In order to find the cashs we were after we had to climb some steep hillsides, solve a riddle and break into an old abandoned house. When we went home I had added my name to three different lists and had in a way become part of the community. I then decided to set up my own account and download the Geocashing software for my Ipad and registered on the website, to be able to go searching on my own. Since then I have dragged lots of my friends trough the city of Marburg and out into the woods to share this experience.

One cash that I really enjoyed a lot was one I did in Hamburg in the palm house of the Planten un Blomen Park. This cash did not only involve finding one single box. It was a so called multicash where you go trough different stations and have to collect information to find the little box at the end of the cash. What was very stunning for me was how much fun I had reading through all the little information signs on the plants in order to piece together the coordinates for the final station of the cash. I knew that I felt a lot like doing a classical rally in school, where you go through a museum and fill out questionnaires, only I was highly motivated because I wanted to see my name on the list at the end of the quest.

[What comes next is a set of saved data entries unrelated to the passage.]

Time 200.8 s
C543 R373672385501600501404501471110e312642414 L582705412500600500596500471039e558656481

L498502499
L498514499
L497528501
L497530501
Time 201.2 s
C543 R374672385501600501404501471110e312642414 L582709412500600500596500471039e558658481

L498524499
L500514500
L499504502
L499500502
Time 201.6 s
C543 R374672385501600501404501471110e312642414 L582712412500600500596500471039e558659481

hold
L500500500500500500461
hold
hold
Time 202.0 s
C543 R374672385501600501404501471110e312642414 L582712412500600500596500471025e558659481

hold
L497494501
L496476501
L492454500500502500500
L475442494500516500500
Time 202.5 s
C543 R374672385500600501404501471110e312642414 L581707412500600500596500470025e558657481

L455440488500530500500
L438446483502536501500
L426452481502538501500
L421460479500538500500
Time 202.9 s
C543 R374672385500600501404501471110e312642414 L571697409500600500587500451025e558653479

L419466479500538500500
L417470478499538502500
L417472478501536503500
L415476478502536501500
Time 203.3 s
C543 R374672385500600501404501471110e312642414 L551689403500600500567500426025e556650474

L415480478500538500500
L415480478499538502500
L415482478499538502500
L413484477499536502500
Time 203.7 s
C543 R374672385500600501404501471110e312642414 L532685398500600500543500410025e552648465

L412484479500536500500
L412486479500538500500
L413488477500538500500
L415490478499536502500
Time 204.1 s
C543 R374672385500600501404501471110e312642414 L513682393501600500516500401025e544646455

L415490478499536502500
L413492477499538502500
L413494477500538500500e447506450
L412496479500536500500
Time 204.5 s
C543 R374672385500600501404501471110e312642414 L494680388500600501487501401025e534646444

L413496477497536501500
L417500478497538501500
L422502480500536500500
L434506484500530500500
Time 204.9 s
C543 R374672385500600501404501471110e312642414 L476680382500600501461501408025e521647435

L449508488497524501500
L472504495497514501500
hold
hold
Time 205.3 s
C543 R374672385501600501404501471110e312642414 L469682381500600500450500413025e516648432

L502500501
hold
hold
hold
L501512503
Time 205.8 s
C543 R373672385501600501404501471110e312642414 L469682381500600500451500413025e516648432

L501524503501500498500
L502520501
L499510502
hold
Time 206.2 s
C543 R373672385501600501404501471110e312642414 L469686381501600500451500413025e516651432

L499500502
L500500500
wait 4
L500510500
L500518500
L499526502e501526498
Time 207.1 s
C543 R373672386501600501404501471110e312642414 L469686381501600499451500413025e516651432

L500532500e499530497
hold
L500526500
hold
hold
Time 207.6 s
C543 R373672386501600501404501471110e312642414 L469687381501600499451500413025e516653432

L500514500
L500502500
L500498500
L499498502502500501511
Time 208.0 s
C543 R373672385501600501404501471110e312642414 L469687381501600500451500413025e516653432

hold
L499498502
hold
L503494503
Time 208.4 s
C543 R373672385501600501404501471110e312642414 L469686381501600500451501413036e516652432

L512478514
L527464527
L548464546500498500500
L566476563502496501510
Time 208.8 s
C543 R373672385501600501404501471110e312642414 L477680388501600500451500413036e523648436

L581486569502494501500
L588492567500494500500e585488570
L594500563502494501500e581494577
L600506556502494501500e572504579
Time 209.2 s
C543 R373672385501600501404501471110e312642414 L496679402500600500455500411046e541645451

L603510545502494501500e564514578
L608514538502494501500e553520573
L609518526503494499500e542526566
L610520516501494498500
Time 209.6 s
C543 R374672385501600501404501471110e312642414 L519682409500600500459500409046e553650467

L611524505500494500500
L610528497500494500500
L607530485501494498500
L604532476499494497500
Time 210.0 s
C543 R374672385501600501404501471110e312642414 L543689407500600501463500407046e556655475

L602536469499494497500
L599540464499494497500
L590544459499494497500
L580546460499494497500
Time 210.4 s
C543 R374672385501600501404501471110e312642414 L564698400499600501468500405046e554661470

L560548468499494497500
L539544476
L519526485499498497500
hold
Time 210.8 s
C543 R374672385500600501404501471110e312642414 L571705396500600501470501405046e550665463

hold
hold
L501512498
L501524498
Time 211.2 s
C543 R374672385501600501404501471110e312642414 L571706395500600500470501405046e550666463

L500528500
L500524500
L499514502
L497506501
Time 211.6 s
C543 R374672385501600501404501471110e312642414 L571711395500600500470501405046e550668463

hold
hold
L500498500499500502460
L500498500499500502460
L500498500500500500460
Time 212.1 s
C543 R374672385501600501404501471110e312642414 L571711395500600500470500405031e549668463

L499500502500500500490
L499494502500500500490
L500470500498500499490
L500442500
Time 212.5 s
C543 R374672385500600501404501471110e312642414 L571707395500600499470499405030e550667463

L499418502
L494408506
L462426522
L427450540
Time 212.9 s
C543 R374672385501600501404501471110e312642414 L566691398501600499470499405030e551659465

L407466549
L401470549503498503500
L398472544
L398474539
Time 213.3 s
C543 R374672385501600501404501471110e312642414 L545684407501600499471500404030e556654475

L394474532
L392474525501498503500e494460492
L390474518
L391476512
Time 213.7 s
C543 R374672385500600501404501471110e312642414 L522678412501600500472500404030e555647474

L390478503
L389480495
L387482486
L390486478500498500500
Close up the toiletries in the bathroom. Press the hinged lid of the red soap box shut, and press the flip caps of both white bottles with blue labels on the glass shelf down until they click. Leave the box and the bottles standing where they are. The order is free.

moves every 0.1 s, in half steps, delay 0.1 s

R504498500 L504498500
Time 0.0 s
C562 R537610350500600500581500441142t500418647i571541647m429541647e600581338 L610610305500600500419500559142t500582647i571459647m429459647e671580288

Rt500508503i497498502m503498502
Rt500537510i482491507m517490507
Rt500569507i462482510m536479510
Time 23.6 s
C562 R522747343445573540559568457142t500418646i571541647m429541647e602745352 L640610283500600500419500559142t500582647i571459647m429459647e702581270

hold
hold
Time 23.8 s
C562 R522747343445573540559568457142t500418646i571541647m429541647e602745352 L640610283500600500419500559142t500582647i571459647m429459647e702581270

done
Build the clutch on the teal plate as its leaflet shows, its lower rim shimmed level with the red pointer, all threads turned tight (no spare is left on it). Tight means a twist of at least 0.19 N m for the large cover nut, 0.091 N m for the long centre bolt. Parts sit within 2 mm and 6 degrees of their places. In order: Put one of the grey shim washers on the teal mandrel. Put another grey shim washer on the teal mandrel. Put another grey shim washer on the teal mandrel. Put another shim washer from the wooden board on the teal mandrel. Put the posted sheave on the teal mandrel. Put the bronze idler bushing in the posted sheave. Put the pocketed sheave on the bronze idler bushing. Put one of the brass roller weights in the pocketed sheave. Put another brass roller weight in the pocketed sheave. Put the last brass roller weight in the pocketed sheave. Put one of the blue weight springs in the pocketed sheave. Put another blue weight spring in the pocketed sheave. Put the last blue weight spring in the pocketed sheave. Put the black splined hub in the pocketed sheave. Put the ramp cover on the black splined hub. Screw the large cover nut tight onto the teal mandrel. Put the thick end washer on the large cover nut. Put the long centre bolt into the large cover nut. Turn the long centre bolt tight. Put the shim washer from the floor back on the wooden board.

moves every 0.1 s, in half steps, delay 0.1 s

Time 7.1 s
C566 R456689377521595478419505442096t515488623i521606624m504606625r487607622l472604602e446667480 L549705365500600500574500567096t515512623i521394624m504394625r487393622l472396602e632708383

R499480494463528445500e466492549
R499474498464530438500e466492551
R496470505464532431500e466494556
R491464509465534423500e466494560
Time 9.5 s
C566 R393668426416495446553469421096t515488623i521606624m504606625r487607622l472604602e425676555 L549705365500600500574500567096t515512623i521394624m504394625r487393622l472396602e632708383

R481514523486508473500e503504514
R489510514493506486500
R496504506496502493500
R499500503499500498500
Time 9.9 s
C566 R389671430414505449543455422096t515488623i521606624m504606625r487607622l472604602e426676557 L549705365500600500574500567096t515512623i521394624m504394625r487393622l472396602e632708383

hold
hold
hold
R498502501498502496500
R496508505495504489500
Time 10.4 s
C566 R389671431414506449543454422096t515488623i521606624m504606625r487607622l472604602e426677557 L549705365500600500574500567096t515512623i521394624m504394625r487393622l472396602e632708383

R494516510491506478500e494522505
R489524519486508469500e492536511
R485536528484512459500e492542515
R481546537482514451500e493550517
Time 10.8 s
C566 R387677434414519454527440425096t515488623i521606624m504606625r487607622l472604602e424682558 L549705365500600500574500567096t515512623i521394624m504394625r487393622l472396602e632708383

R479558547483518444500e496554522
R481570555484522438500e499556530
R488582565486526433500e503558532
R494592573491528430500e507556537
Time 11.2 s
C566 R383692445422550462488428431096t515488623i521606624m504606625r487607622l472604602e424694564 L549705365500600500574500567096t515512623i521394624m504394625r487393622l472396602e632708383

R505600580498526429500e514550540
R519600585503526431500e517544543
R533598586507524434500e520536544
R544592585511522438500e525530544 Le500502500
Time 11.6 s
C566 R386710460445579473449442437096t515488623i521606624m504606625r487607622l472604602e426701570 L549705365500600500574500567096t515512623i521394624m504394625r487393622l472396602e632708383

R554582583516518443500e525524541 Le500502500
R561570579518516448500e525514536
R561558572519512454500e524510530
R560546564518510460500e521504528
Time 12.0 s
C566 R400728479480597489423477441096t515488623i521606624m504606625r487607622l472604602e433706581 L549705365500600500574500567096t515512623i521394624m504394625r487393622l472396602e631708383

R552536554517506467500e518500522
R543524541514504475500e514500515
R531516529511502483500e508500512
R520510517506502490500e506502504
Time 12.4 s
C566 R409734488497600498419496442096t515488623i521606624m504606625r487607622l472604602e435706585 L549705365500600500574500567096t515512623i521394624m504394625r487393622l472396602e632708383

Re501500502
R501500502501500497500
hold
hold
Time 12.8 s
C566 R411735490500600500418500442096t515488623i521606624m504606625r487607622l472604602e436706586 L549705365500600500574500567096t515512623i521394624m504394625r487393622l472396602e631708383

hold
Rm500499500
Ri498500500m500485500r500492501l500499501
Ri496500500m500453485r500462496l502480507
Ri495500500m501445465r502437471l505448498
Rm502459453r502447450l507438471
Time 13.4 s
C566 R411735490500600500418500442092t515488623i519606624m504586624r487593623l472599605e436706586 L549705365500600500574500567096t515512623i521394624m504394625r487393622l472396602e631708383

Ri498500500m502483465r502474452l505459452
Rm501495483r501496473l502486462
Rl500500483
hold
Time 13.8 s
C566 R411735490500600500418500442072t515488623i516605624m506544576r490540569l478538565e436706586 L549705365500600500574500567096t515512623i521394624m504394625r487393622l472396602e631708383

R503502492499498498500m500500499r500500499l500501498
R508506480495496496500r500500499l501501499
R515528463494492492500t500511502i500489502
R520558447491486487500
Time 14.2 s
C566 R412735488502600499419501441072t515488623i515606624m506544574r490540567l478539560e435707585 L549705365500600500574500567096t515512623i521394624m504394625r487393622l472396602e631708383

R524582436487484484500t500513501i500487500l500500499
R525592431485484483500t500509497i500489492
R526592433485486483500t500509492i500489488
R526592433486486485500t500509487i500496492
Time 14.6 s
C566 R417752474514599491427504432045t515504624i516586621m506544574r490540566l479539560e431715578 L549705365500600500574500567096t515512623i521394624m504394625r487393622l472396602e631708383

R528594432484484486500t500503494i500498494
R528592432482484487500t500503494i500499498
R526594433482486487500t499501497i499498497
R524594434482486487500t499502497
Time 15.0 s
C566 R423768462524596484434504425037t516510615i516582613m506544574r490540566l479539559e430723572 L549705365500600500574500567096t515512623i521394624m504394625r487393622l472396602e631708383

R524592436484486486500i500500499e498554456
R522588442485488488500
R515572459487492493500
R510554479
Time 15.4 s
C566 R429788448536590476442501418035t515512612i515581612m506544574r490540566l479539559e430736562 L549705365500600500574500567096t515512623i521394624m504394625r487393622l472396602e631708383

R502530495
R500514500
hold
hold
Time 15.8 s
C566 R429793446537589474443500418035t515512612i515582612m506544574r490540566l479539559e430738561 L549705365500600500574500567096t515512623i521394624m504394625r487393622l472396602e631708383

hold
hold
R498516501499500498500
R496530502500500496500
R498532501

Then I thought: Why not do this at school? I am going to become a history teacher and I really want to be out there in museums and old buildings and show them to my pupils, so I can use everything possible to make things interesting. One thing I found while doing the cash in the plant house was that a lot of the information I was searching for actually stuck with me.

Apparently I am not the first one to come up with the idea. The website www.gps-schule.de by the Medienzentrum Reutlingen also promotes Geocashing at school. They suggest that there are a lot of competences that are taught using this method:1. technical, as students learn how to handle the devices, 2. social, as the pupils solve or plan riddles together, 3. personal, as self reliance is needed in the process and 4. knowdledge in the given subject is transported, like geographical knowledge, or information about biology if the quest takes place in a museum.

The biggest problem is that Geocashing is a very time consuming endeavour. Either the teacher has to plan and lay out the cashes, which is a lot of work for up to 30 pupils or he has to check the cashes that are there for quality to ensure they are suitable for his / her lessons. A way which might solve this problem is doing the concepts for the cashs with groups of pupils so afterwards another group can solve the riddle.

All in all Geocashing is something that can be used at school by teachers that are willing to invest time and energy to make it work for their subject. Not only the planing phase but also the cashing itself take up a lot precious time. And last but not least it also requires the right equipment which not every school can provide.